If you want a provider that is primarily about strong VM economics with platform expansion underway, Raff is attractive. If you want a provider with more mature adjacent services right now, Linode is better positioned.
Billing Model
Both providers support flexible billing, but the user experience is different.
Raff publishes simple plan prices and supports pay-as-you-go style infrastructure usage. In practice, Raff is easier to reason about because VM bandwidth is not metered as a separate cost under normal use.
Linode also offers hourly billing with monthly caps and publishes both monthly and hourly prices. That is familiar and flexible. But once you add quota-based transfer, NodeBalancers, object storage egress, managed services, or Kubernetes control plane options, the total monthly cost becomes more layered.
That does not make Linode's model bad. It simply means Raff is easier to forecast for core infrastructure workloads.
Support & Reliability
Raff's support model is more direct. Its support experience is designed around dashboard access, support workflows, and a simpler infrastructure stack. It also offers enterprise/custom support options for companies that need more formal arrangements.
Linode's support model is more ticket-centric and sits inside a much larger Akamai Cloud platform. For customers who want more hands-on operational involvement, Akamai also offers paid managed service options.
From a reliability perspective, both providers take infrastructure seriously. Raff emphasizes uptime, private networking, backups, snapshots, infrastructure automation, and predictable cost. Linode brings the maturity of a long-standing cloud platform with a broader catalog and more global deployment choices.
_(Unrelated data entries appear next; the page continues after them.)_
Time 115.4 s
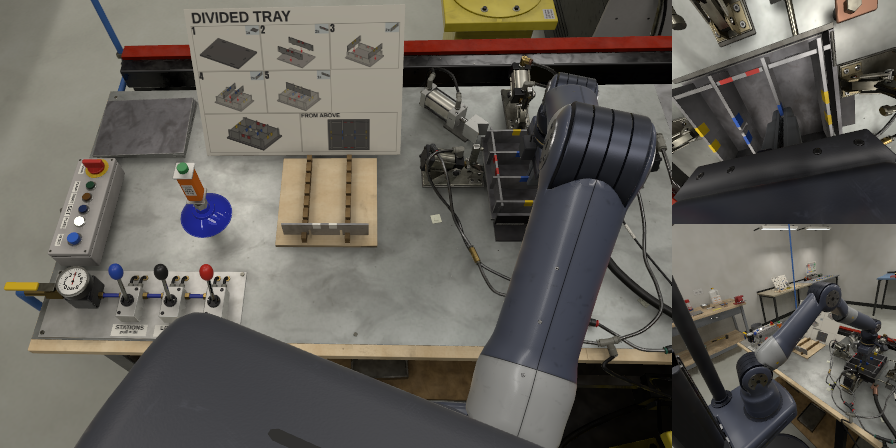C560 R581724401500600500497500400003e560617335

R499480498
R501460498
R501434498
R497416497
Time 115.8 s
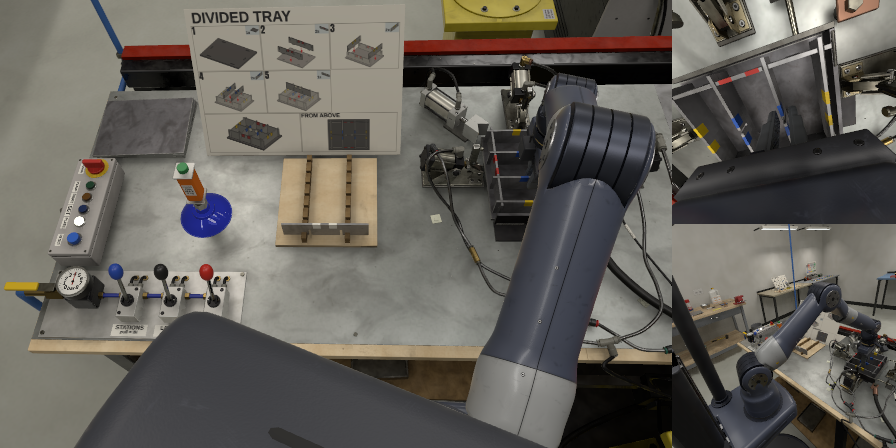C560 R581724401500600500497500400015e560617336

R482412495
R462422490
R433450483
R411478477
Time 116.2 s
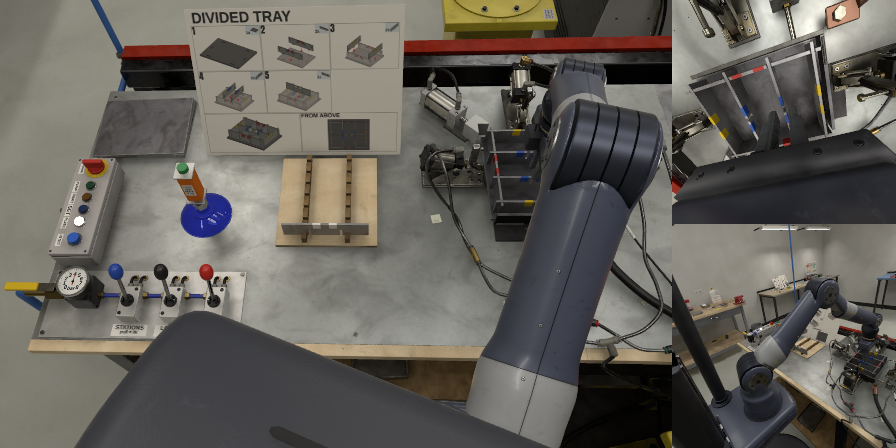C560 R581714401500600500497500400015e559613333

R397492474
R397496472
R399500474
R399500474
If you want the simplest support entry point for a smaller infrastructure footprint, Raff feels lighter. If you want a larger provider with more surrounding service layers and managed operations options, Linode is stronger.
Who Should Choose Raff?
- Teams that want lower VM costs in both shared and dedicated comparison classes
- Workloads where unmetered bandwidth is a meaningful financial advantage
- Startups and SMBs that mainly need VMs, block storage, object storage, private networking, backups, snapshots, and APIs
- Buyers who prefer a focused infrastructure platform over a larger cloud catalog
- US-focused deployments that do not need a broad global region matrix today
- Teams that want included automated backups and simpler monthly forecasting
Who Should Choose Linode (Akamai Cloud)?
- Teams that need mature managed Kubernetes, managed databases, App Platform, NodeBalancers, or Quick Deploy Apps right now
- Deployments that need broader regional reach
- Buyers who want a wider menu of compute families and platform services
- Organizations that value managed operational add-ons and a bigger surrounding ecosystem
- Teams that expect to grow from VM infrastructure into platform services within the same provider account
Conclusion
Raff and Linode are both credible cloud infrastructure options, but they win on different dimensions.
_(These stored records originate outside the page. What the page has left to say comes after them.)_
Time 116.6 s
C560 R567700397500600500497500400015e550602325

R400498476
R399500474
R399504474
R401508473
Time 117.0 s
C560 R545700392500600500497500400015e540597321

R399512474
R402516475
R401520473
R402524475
Raff is the stronger choice if your decision is driven by VM economics, unmetered bandwidth, included backups, and a cleaner infrastructure-first value proposition. When compared the right way — General Purpose against Shared CPU, CPU-Optimized against Dedicated Compute — Raff remains materially cheaper across the plans most VPS buyers actually evaluate.
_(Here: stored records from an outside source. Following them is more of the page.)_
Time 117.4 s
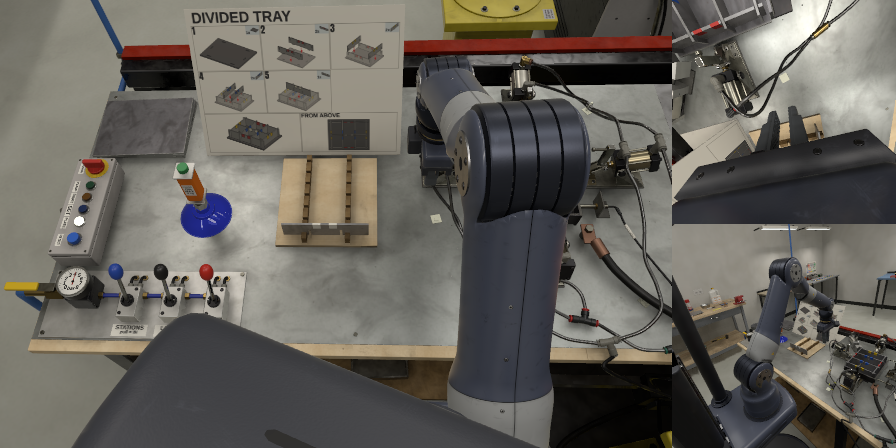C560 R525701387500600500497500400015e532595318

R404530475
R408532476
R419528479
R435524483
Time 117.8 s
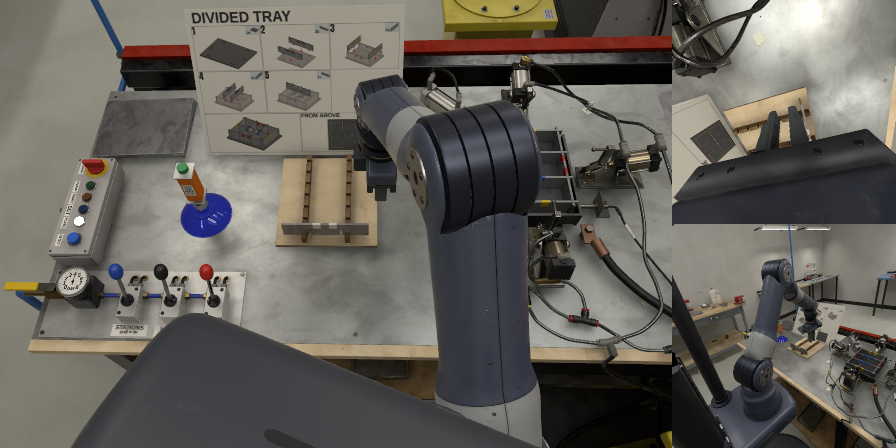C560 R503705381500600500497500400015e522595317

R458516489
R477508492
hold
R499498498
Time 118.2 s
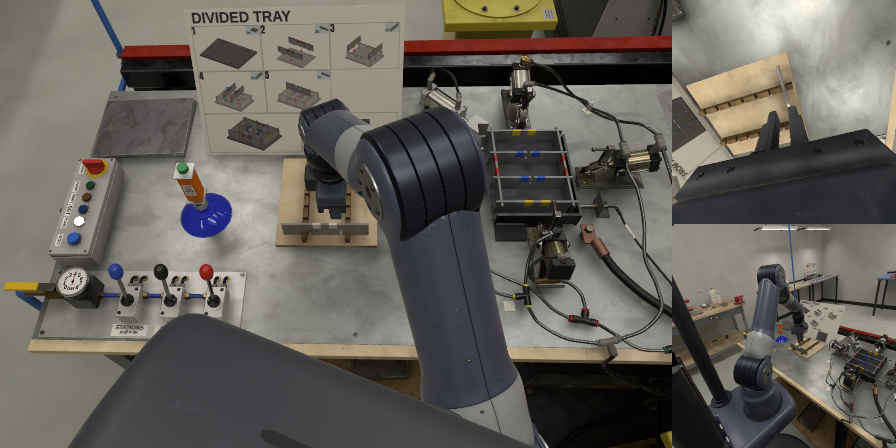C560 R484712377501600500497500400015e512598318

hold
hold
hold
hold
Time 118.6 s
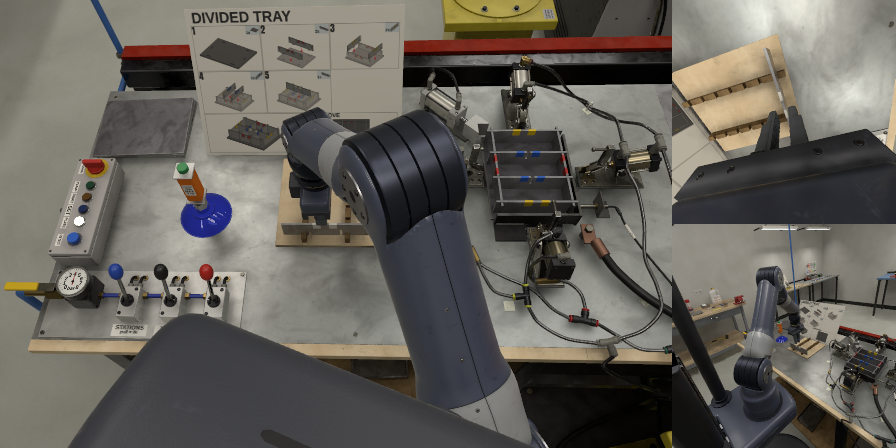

Linode is the stronger choice if your decision is driven by platform breadth. Managed Kubernetes, managed databases, object storage, App Platform, Quick Deploy Apps, NodeBalancers, and broader geographic coverage are all real advantages for Linode today.
For most buyers looking specifically at VPS and core cloud infrastructure, the practical takeaway is simple: choose Raff for lower-cost infrastructure and simpler bandwidth economics, or choose Linode for broader cloud platform depth and region reach.